Thanks in advance for any help!
I'm trying to get the total number of event nodes that contain the text ' doubles ' in the value of the description attribute.
matches()
is a standard XPath 2.0 function. It is not available in XPath 1.0.
You can use:
count(/*/*/event[contains(@description, ' doubles ')])

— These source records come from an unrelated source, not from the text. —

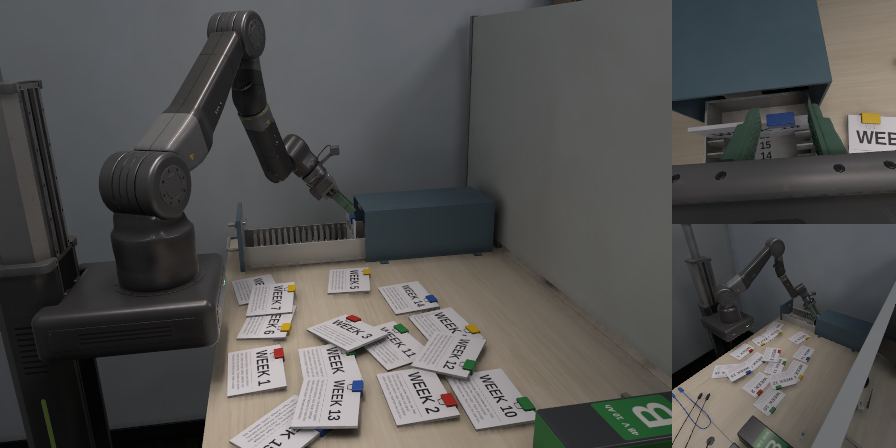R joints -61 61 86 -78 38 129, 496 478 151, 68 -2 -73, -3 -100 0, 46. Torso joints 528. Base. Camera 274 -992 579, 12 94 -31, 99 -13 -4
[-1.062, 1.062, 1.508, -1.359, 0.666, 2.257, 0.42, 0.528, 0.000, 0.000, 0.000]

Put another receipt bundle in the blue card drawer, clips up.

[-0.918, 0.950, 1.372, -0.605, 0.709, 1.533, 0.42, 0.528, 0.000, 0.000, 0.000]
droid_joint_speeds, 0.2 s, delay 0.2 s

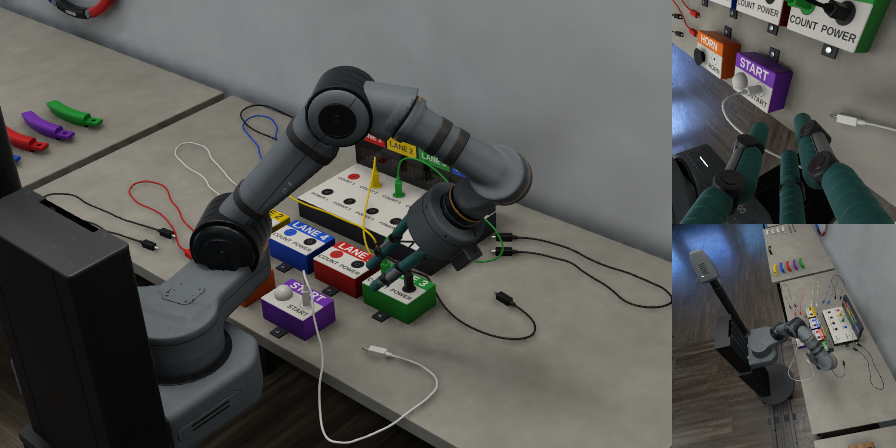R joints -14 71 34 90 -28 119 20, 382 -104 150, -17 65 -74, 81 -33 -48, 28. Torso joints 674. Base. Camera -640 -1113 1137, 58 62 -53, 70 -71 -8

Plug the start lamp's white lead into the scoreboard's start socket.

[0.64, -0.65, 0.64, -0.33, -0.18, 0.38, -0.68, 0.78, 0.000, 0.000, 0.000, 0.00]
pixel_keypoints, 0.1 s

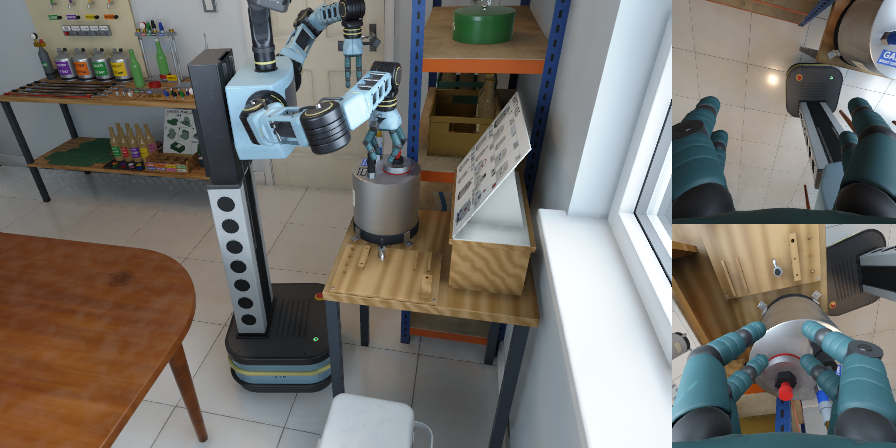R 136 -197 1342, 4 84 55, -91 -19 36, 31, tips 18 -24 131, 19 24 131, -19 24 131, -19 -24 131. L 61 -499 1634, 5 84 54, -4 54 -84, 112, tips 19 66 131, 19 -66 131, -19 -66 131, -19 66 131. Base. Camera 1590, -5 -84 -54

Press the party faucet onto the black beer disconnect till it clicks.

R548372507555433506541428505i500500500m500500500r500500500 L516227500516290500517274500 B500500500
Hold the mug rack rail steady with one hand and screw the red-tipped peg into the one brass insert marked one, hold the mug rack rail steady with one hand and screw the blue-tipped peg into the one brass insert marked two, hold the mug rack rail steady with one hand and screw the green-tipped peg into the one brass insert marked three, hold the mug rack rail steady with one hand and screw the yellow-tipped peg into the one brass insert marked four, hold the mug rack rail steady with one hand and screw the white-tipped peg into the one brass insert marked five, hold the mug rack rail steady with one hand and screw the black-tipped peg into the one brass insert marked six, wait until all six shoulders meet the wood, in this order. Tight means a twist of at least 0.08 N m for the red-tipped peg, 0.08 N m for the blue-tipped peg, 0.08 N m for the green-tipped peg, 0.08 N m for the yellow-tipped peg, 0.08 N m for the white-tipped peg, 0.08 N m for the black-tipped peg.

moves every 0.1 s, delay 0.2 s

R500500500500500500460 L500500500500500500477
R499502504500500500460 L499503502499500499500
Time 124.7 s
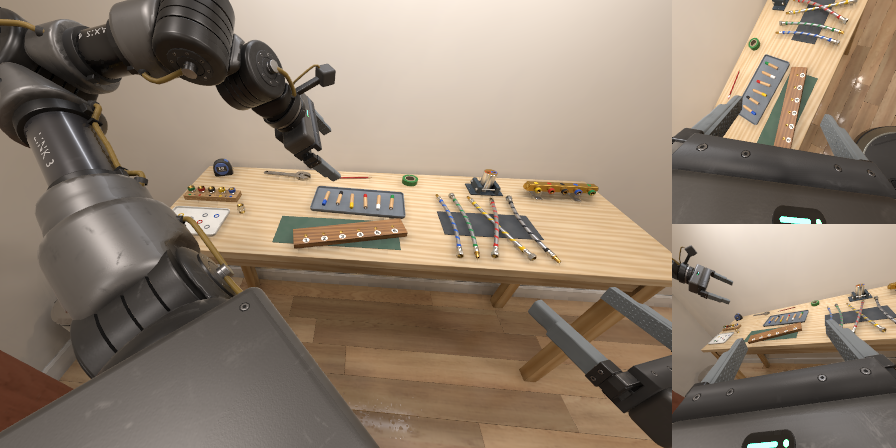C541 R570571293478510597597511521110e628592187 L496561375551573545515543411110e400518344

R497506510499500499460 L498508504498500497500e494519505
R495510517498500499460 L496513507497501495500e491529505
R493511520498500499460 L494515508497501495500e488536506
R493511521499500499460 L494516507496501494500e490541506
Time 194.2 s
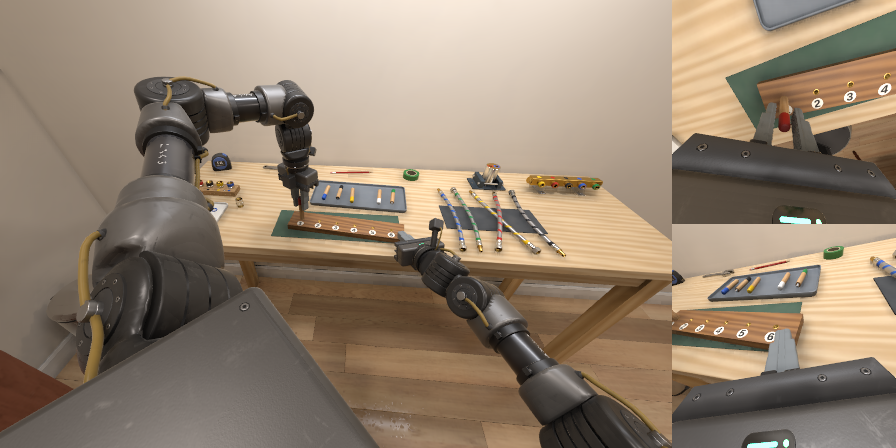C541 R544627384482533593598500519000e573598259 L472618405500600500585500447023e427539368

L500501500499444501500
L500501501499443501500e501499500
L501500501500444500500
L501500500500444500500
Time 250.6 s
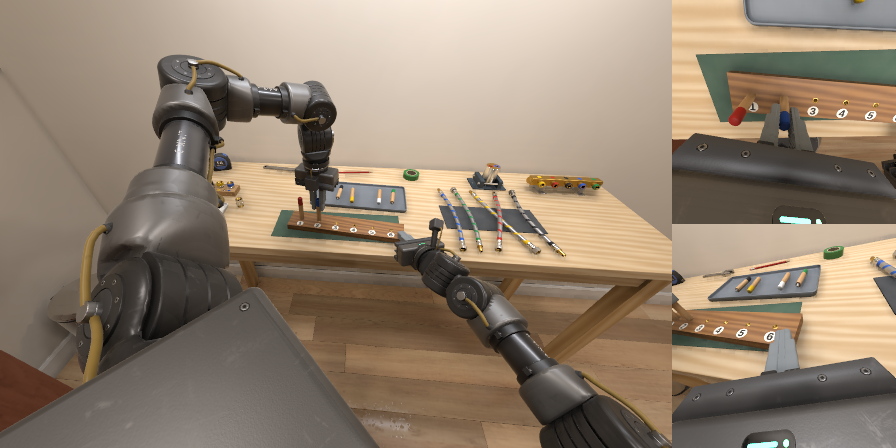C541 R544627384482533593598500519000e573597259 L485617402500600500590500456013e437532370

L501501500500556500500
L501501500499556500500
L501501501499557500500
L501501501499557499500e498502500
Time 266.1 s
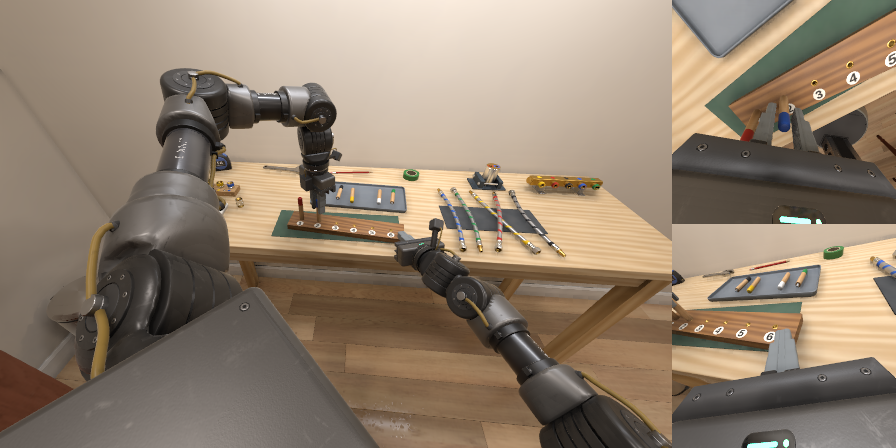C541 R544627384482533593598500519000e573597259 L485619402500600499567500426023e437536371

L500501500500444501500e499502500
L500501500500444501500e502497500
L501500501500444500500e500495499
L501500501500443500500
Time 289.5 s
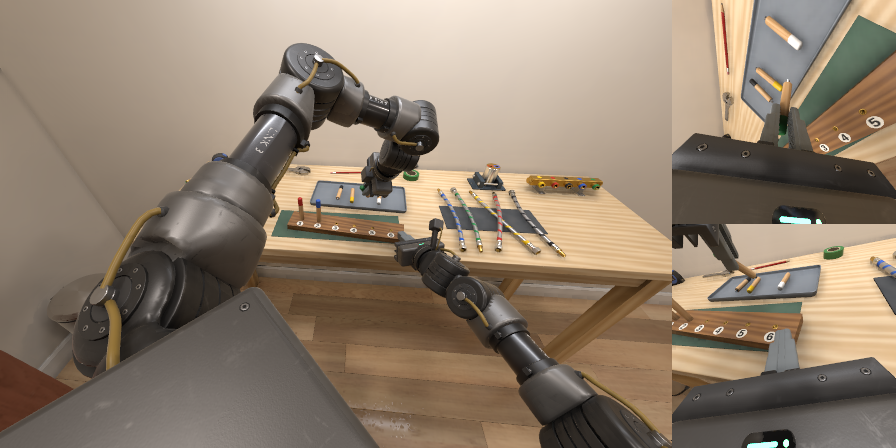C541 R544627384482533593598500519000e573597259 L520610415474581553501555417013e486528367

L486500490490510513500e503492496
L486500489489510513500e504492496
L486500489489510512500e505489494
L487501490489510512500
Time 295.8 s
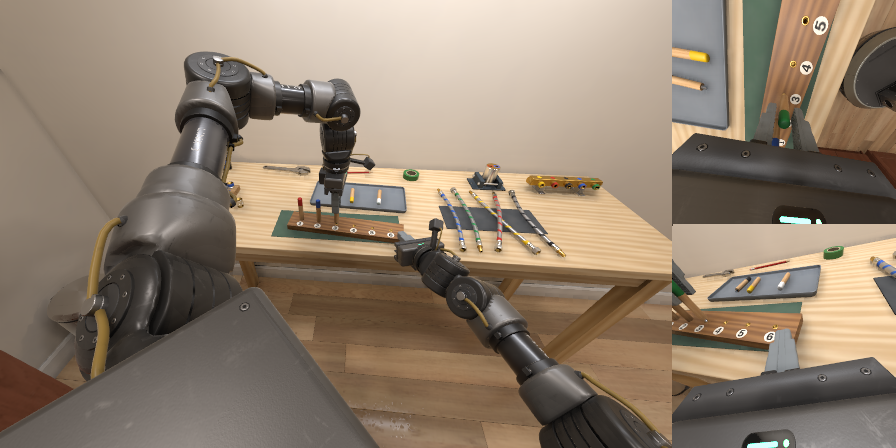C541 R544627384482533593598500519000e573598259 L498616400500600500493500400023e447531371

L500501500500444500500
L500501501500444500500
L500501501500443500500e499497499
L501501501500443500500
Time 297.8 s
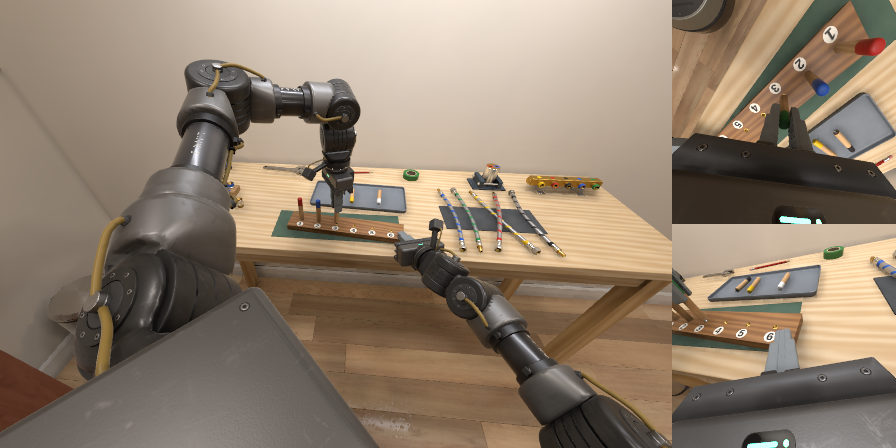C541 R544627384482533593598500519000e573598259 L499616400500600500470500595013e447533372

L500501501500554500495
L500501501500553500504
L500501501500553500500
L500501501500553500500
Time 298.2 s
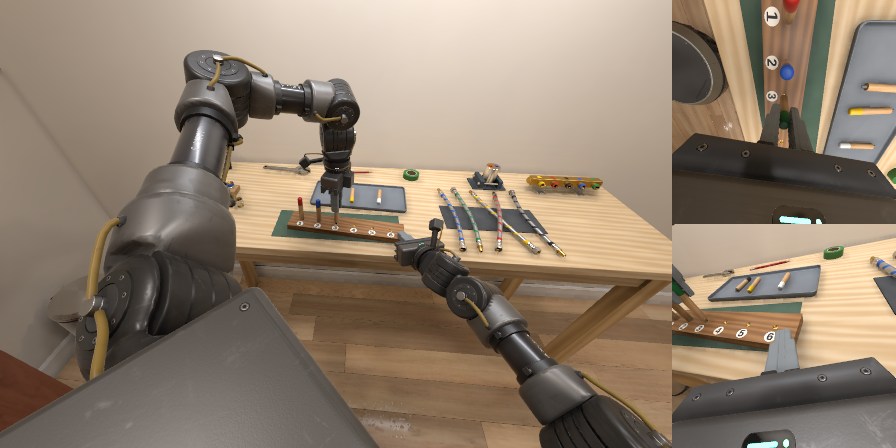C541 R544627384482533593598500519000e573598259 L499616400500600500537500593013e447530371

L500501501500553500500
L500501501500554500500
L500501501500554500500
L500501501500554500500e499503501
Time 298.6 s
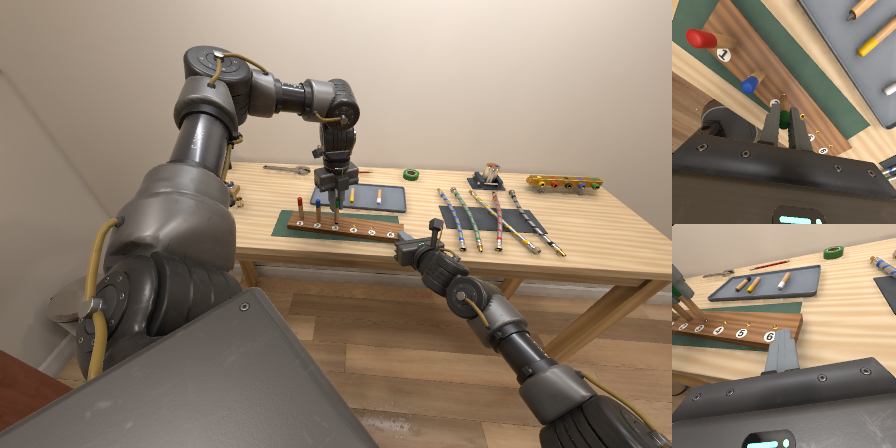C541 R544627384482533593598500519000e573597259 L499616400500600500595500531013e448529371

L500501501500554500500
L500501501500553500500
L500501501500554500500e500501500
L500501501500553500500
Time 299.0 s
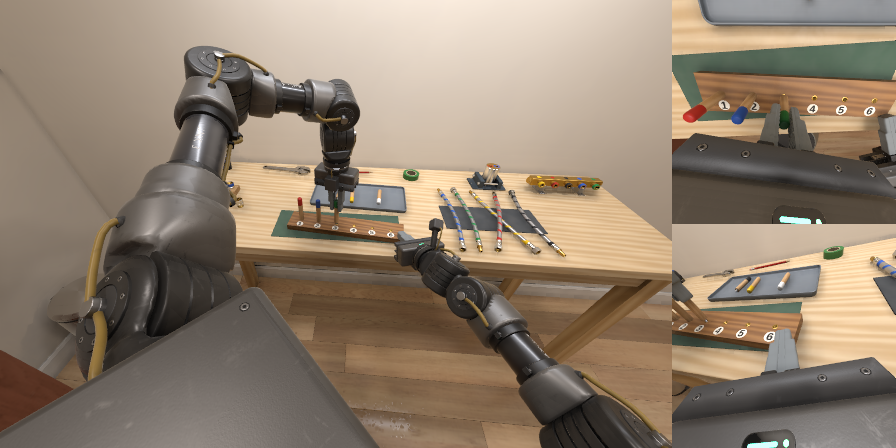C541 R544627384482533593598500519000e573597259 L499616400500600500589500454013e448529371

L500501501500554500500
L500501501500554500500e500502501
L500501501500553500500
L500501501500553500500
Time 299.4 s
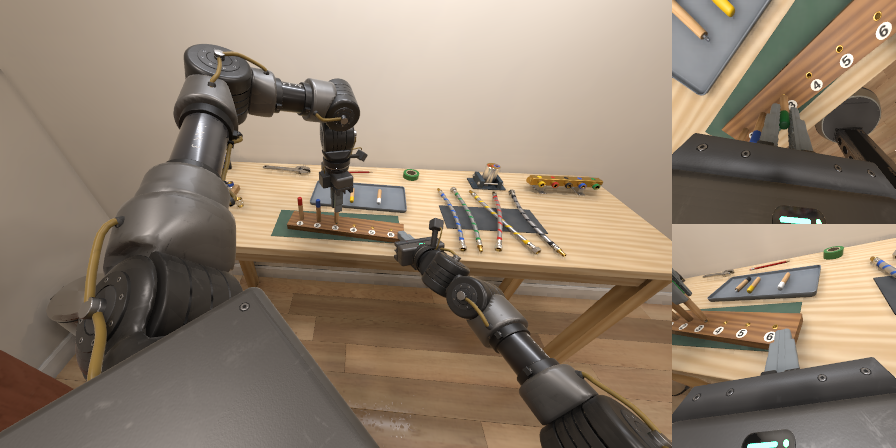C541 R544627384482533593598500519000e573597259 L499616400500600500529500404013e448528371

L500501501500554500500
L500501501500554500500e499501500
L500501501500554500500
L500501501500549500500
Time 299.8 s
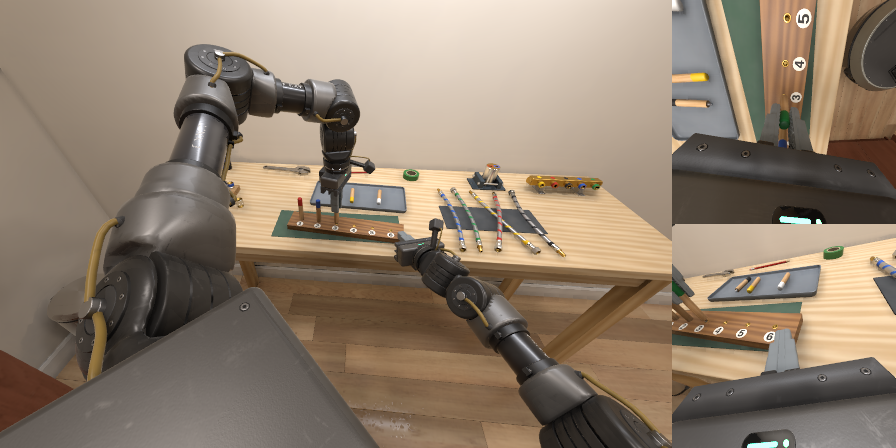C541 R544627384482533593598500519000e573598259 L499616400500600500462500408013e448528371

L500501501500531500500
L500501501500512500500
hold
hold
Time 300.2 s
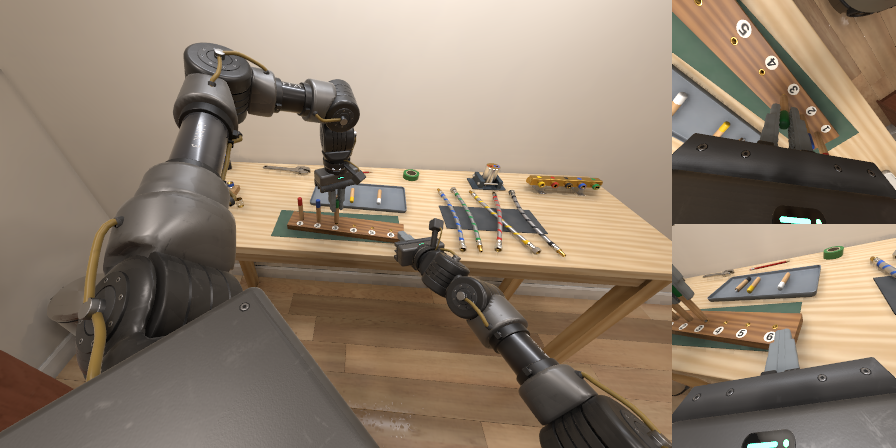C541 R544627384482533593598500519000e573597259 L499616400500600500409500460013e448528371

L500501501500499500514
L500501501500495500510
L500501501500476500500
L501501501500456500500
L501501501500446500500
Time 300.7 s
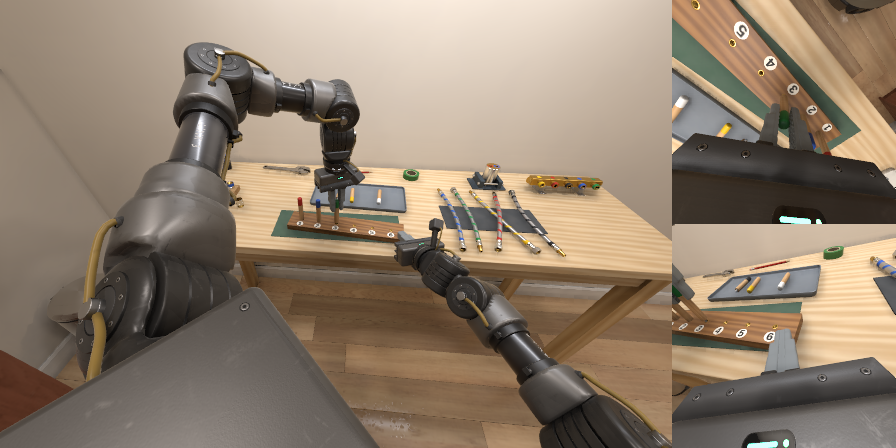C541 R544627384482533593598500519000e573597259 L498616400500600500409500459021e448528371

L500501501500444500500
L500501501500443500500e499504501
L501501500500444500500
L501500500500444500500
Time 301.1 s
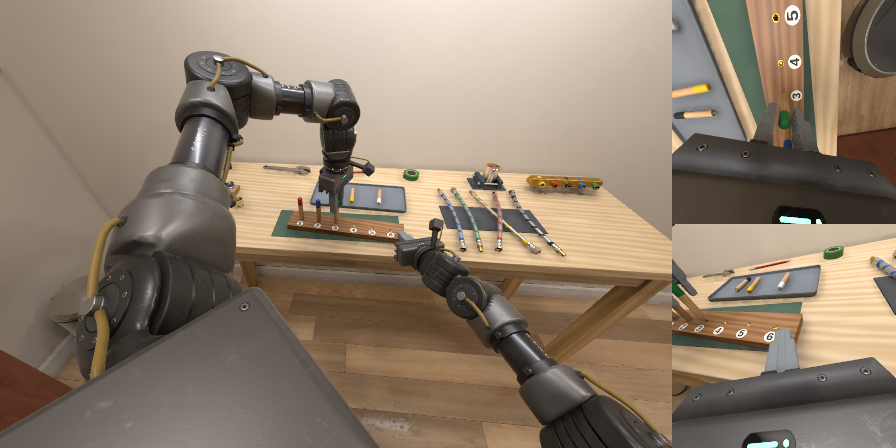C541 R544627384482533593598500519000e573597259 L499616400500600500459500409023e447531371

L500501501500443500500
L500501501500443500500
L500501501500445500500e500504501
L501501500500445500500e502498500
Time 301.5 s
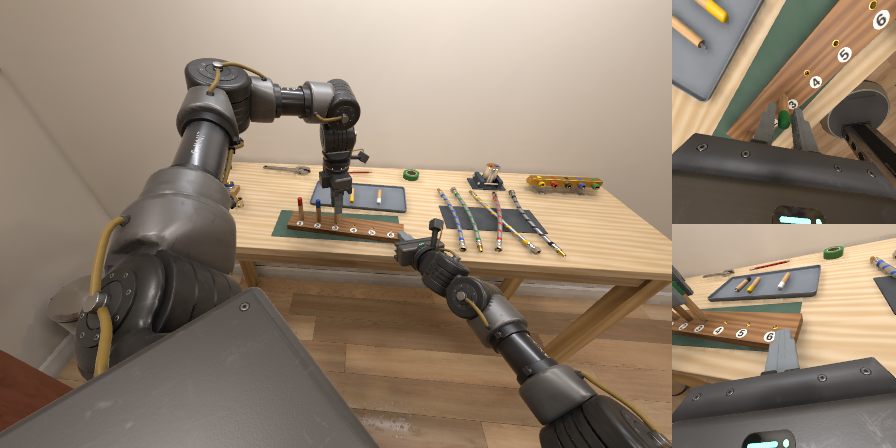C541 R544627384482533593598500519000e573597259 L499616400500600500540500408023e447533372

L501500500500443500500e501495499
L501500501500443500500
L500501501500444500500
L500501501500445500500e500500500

To verify this, here is a small XSLT transformation which just outputs the result of evaluating the above XPath expression on the provided XML document:
<xsl:stylesheet version="1.0"
xmlns:xsl="http://www.w3.org/1999/XSL/Transform">
<xsl:output method="text"/>
<xsl:template match="/">
<xsl:value-of select=
"count(/*/*/event[contains(@description, ' doubles ')])"/>
</xsl:template>
</xsl:stylesheet>
when this transformation is applied on the provided XML document:
<game id="2009/05/02/arimlb-milmlb-1" pk="244539">
<team id="109" name="Arizona" home_team="false">
<event number="9" inning="1" description="Felipe Lopez doubles to left fielder Chris Duffy. "/>
<event number="15" inning="1" description="Augie Ojeda flies out to center fielder Mike Cameron. "/>
<event number="23" inning="1" description="Chad Tracy doubles to right fielder Joe Sanchez. "/>
<event number="52" inning="2" description="Mark Reynolds lines out to left fielder Chris Duffy. "/>
<!-- more data here -->
</team>
</game>
the wanted, correct result is produced:
2
Try the following variants:
/game/team/event[matches(@description, ' doubles ')]/@description
/game/team/event[matches(@description, '^.*?doubles.*$')]/@description
/game/team/event[contains(@description, ' doubles ')]/@description
Since I'm just trying to match a fragment of the value of the description attribute, it's possible to use the XPath 2.0 function 'matches', right?
Yes, as long as you are using an XPath 2.0 engine to evaluate the XPath expression.
If you were to execute that XPath using an XPath 2.0 engine, it would select the appropriate @description
attributes.
If so, what am I doing wrong?
If you are using an XPath 2.0 engine, your issue may be that you have selected a sequence of nodes, but are expecting the count.
If you want to return the count of those attributes, you could use the count()
function:
count(/game/team/event/@description[matches(.,' doubles ')])